Let me give some small hints as a user about your questions. One of the advantage of Kepler Mapper with respect, say, to implementation as TDAmapper in R, is that it is not working on distance matrices. I was using TDAmapper and I quickly gest stuck as soon as I used about 40000 cases. As you can imagine the distance matrix in this case runs out-of-memory (i use 16 Gb RAM). KM had no problem. An interesting case is to run KM from R using the reticulate package, then results are returned a R objects quite useful if you are used to perform statistical analysis using R. In this case, many interesting post-analyses can be carried out on the Mapper results.
from kepler-mapper.
For some reasons text comments was enlarged (there were the hash or diesis symbol for comment) and directory lost a \ it should be os$chdir("e:\lab\py\col\)
from kepler-mapper.
No it was just an example it is my working directory, you should use your own
from kepler-mapper.
I got it..I have some other problem..I am trying the following ...
showing some error...can u pls check...
km <- import("kmapper")
pd<-import("pandas")
import("urllib")
import ("urllib.request")
tb_existing_url_csv = 'https://docs.google.com/spreadsheets/d/1X5Jp7Q8pTs3KLJ5JBWKhncVACGsg5v4xu6badNs4C7I/pub?gid=0&output=csv'
local_tb_existing_file = 'tb_existing_100.csv'
df = urllib.urlretrieve(tb_existing_url_csv, local_tb_existing_file)
I am getting following error
Error in urllib.urlretrieve(tb_existing_url_csv, local_tb_existing_file) :
could not find function "urllib.urlretrieve"
from kepler-mapper.
If I remember well urlretrieve has been replaced in Python 3 by request. However it is not a problem concerning R/Python interoperability, it is a Python problem. Looking at Stackoverflow or other online resources you should find the answer to your problem.
from kepler-mapper.
Thanku so much for your quick reply
from kepler-mapper.
How do i import kmapper ...
I have installed reticulate package..
trying py_install("kmapper")... showing error
Error: Error 1 occurred installing packages into conda environment r-reticulate
In addition: Warning message:
running command '"C:\ANACON~1\Scripts\conda.exe" "install" "-c" "conda-forge" "--yes" "--name" "r-reticulate" "Km"' had status 1
from kepler-mapper.
My suggestion is to install kmapper using pip.
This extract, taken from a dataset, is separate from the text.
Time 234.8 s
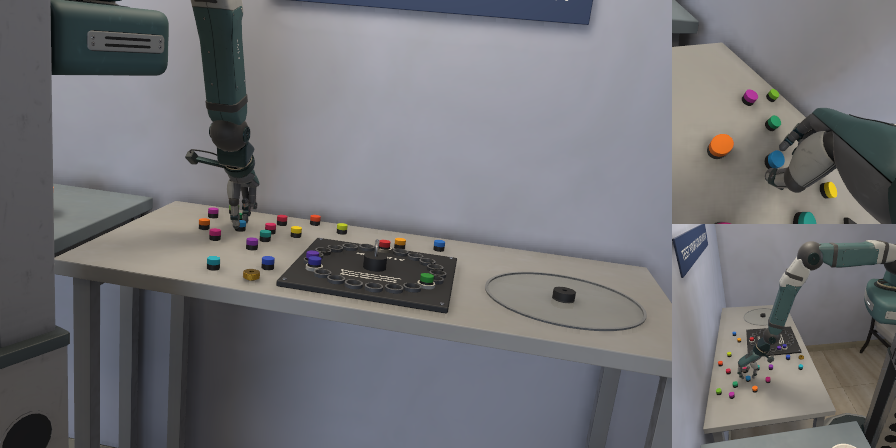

Install reticulate as a R package
Below is a simple example in which I execute a script using kmapper on a data set from R.
os <- import("os")
os$getcwd()
Below the directory where is located the python script
os$chdir("e:\lab\py\col\")
km <- import("kmapper")
Execute the script
py_run_file("KeplerMapperColM1.py")
See how the graph object created by kmapper is made available in R as all other objects
py$graph
from kepler-mapper.
ok in git a double backslash is not accepted
from kepler-mapper.
os$chdir("e:\lab\py\col")
I am confused about e:\lab\py\col\ .. do we have to get into directory here...
from kepler-mapper.
ok got it
from kepler-mapper.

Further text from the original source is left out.